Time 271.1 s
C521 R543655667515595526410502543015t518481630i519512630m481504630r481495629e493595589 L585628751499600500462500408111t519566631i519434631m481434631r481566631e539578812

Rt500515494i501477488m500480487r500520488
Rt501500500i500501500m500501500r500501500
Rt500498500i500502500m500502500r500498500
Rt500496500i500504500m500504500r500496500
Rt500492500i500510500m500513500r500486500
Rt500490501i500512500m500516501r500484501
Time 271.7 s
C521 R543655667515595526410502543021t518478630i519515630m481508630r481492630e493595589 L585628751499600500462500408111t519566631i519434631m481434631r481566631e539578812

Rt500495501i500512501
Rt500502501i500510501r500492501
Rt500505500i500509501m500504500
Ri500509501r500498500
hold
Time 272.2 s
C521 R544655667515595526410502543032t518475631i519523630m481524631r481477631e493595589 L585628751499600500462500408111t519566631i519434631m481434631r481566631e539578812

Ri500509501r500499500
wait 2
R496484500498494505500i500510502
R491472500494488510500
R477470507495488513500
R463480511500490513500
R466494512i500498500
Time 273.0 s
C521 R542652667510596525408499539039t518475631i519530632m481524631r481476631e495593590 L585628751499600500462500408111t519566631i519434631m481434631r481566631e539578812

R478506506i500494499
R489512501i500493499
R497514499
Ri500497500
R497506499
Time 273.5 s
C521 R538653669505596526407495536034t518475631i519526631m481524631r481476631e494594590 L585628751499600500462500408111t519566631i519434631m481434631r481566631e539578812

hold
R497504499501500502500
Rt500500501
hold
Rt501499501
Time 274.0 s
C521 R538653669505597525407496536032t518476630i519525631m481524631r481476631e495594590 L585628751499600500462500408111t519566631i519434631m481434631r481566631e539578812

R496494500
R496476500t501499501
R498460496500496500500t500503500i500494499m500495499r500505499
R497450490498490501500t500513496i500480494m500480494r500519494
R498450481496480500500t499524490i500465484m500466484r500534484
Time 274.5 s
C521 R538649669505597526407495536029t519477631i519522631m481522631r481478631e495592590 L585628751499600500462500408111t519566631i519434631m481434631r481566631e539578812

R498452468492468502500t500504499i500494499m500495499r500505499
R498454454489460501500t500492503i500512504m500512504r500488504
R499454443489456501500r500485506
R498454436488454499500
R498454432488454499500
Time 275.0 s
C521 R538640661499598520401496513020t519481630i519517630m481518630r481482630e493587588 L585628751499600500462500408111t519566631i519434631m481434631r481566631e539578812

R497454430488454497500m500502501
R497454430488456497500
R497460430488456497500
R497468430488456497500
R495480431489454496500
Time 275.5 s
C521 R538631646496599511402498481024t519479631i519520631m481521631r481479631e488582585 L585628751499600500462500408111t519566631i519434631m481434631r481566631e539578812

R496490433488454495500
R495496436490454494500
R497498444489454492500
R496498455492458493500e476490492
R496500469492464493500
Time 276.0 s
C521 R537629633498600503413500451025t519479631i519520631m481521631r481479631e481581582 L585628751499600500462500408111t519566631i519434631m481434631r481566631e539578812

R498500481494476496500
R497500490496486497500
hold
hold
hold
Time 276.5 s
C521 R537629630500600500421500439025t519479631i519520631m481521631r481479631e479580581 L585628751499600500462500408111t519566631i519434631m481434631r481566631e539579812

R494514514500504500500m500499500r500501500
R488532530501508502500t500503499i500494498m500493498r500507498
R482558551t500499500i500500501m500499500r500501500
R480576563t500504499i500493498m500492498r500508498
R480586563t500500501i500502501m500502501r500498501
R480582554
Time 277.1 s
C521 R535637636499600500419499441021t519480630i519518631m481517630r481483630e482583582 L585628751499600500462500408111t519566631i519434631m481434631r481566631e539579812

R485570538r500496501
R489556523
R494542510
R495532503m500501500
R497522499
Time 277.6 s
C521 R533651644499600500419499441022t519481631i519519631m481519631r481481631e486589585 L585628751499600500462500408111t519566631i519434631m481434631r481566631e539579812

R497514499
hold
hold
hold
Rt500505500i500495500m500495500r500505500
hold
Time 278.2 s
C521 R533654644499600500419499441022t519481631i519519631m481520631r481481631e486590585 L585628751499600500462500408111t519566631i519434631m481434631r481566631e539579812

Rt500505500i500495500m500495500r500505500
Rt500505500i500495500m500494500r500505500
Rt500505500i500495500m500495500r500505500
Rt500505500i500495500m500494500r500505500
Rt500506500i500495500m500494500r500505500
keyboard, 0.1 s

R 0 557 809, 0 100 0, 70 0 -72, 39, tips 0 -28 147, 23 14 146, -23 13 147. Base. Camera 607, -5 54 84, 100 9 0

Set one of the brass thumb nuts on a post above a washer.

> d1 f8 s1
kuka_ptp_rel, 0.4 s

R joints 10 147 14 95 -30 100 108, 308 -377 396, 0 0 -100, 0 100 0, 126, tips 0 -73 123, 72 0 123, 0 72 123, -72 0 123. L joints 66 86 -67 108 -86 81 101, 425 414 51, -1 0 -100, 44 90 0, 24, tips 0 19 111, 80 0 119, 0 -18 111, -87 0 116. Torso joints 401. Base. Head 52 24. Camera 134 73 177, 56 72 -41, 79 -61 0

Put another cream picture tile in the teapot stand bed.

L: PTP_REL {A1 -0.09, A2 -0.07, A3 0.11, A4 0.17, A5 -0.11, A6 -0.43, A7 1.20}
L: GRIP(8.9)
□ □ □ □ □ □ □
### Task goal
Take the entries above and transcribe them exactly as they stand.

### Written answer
Time 271.1 s
C521 R543655667515595526410502543015t518481630i519512630m481504630r481495629e493595589 L585628751499600500462500408111t519566631i519434631m481434631r481566631e539578812

Rt500515494i501477488m500480487r500520488
Rt501500500i500501500m500501500r500501500
Rt500498500i500502500m500502500r500498500
Rt500496500i500504500m500504500r500496500
Rt500492500i500510500m500513500r500486500
Rt500490501i500512500m500516501r500484501
Time 271.7 s
C521 R543655667515595526410502543021t518478630i519515630m481508630r481492630e493595589 L585628751499600500462500408111t519566631i519434631m481434631r481566631e539578812

Rt500495501i500512501
Rt500502501i500510501r500492501
Rt500505500i500509501m500504500
Ri500509501r500498500
hold
Time 272.2 s
C521 R544655667515595526410502543032t518475631i519523630m481524631r481477631e493595589 L585628751499600500462500408111t519566631i519434631m481434631r481566631e539578812

Ri500509501r500499500
wait 2
R496484500498494505500i500510502
R491472500494488510500
R477470507495488513500
R463480511500490513500
R466494512i500498500
Time 273.0 s
C521 R542652667510596525408499539039t518475631i519530632m481524631r481476631e495593590 L585628751499600500462500408111t519566631i519434631m481434631r481566631e539578812

R478506506i500494499
R489512501i500493499
R497514499
Ri500497500
R497506499
Time 273.5 s
C521 R538653669505596526407495536034t518475631i519526631m481524631r481476631e494594590 L585628751499600500462500408111t519566631i519434631m481434631r481566631e539578812

hold
R497504499501500502500
Rt500500501
hold
Rt501499501
Time 274.0 s
C521 R538653669505597525407496536032t518476630i519525631m481524631r481476631e495594590 L585628751499600500462500408111t519566631i519434631m481434631r481566631e539578812

R496494500
R496476500t501499501
R498460496500496500500t500503500i500494499m500495499r500505499
R497450490498490501500t500513496i500480494m500480494r500519494
R498450481496480500500t499524490i500465484m500466484r500534484
Time 274.5 s
C521 R538649669505597526407495536029t519477631i519522631m481522631r481478631e495592590 L585628751499600500462500408111t519566631i519434631m481434631r481566631e539578812

R498452468492468502500t500504499i500494499m500495499r500505499
R498454454489460501500t500492503i500512504m500512504r500488504
R499454443489456501500r500485506
R498454436488454499500
R498454432488454499500
Time 275.0 s
C521 R538640661499598520401496513020t519481630i519517630m481518630r481482630e493587588 L585628751499600500462500408111t519566631i519434631m481434631r481566631e539578812

R497454430488454497500m500502501
R497454430488456497500
R497460430488456497500
R497468430488456497500
R495480431489454496500
Time 275.5 s
C521 R538631646496599511402498481024t519479631i519520631m481521631r481479631e488582585 L585628751499600500462500408111t519566631i519434631m481434631r481566631e539578812

R496490433488454495500
R495496436490454494500
R497498444489454492500
R496498455492458493500e476490492
R496500469492464493500
Time 276.0 s
C521 R537629633498600503413500451025t519479631i519520631m481521631r481479631e481581582 L585628751499600500462500408111t519566631i519434631m481434631r481566631e539578812

R498500481494476496500
R497500490496486497500
hold
hold
hold
Time 276.5 s
C521 R537629630500600500421500439025t519479631i519520631m481521631r481479631e479580581 L585628751499600500462500408111t519566631i519434631m481434631r481566631e539579812

R494514514500504500500m500499500r500501500
R488532530501508502500t500503499i500494498m500493498r500507498
R482558551t500499500i500500501m500499500r500501500
R480576563t500504499i500493498m500492498r500508498
R480586563t500500501i500502501m500502501r500498501
R480582554
Time 277.1 s
C521 R535637636499600500419499441021t519480630i519518631m481517630r481483630e482583582 L585628751499600500462500408111t519566631i519434631m481434631r481566631e539579812

R485570538r500496501
R489556523
R494542510
R495532503m500501500
R497522499
Time 277.6 s
C521 R533651644499600500419499441022t519481631i519519631m481519631r481481631e486589585 L585628751499600500462500408111t519566631i519434631m481434631r481566631e539579812

R497514499
hold
hold
hold
Rt500505500i500495500m500495500r500505500
hold
Time 278.2 s
C521 R533654644499600500419499441022t519481631i519519631m481520631r481481631e486590585 L585628751499600500462500408111t519566631i519434631m481434631r481566631e539579812

Rt500505500i500495500m500495500r500505500
Rt500505500i500495500m500494500r500505500
Rt500505500i500495500m500495500r500505500
Rt500505500i500495500m500494500r500505500
Rt500506500i500495500m500494500r500505500
keyboard, 0.1 s

R 0 557 809, 0 100 0, 70 0 -72, 39, tips 0 -28 147, 23 14 146, -23 13 147. Base. Camera 607, -5 54 84, 100 9 0

Set one of the brass thumb nuts on a post above a washer.

> d1 f8 s1
kuka_ptp_rel, 0.4 s

R joints 10 147 14 95 -30 100 108, 308 -377 396, 0 0 -100, 0 100 0, 126, tips 0 -73 123, 72 0 123, 0 72 123, -72 0 123. L joints 66 86 -67 108 -86 81 101, 425 414 51, -1 0 -100, 44 90 0, 24, tips 0 19 111, 80 0 119, 0 -18 111, -87 0 116. Torso joints 401. Base. Head 52 24. Camera 134 73 177, 56 72 -41, 79 -61 0

Put another cream picture tile in the teapot stand bed.

L: PTP_REL {A1 -0.09, A2 -0.07, A3 0.11, A4 0.17, A5 -0.11, A6 -0.43, A7 1.20}
L: GRIP(8.9)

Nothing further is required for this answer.